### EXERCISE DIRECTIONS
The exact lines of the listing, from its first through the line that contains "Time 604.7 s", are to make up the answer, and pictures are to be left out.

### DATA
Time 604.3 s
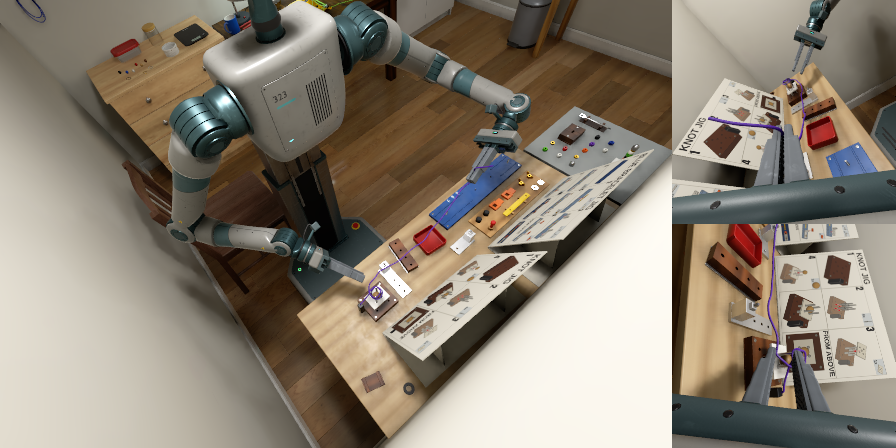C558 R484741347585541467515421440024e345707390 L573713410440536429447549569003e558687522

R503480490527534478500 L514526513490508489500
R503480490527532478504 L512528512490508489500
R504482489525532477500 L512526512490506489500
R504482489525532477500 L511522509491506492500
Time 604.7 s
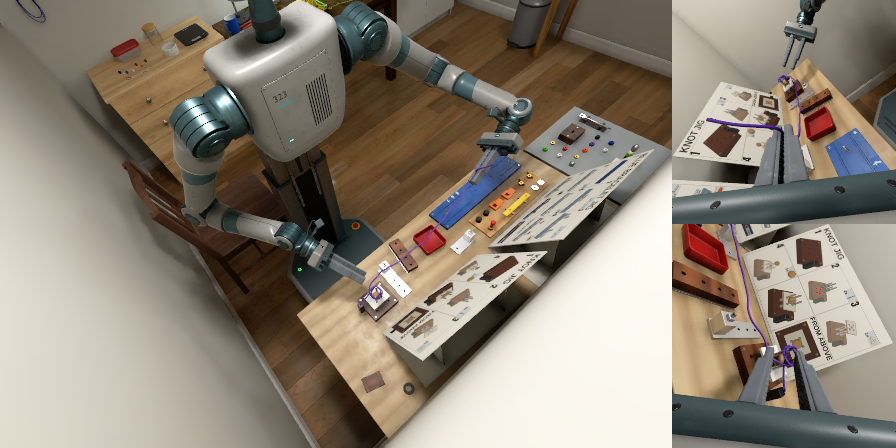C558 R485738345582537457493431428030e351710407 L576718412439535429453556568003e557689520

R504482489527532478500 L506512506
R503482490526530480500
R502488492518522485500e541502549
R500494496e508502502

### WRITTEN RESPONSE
Time 604.3 s
C558 R484741347585541467515421440024e345707390 L573713410440536429447549569003e558687522

R503480490527534478500 L514526513490508489500
R503480490527532478504 L512528512490508489500
R504482489525532477500 L512526512490506489500
R504482489525532477500 L511522509491506492500
Time 604.7 s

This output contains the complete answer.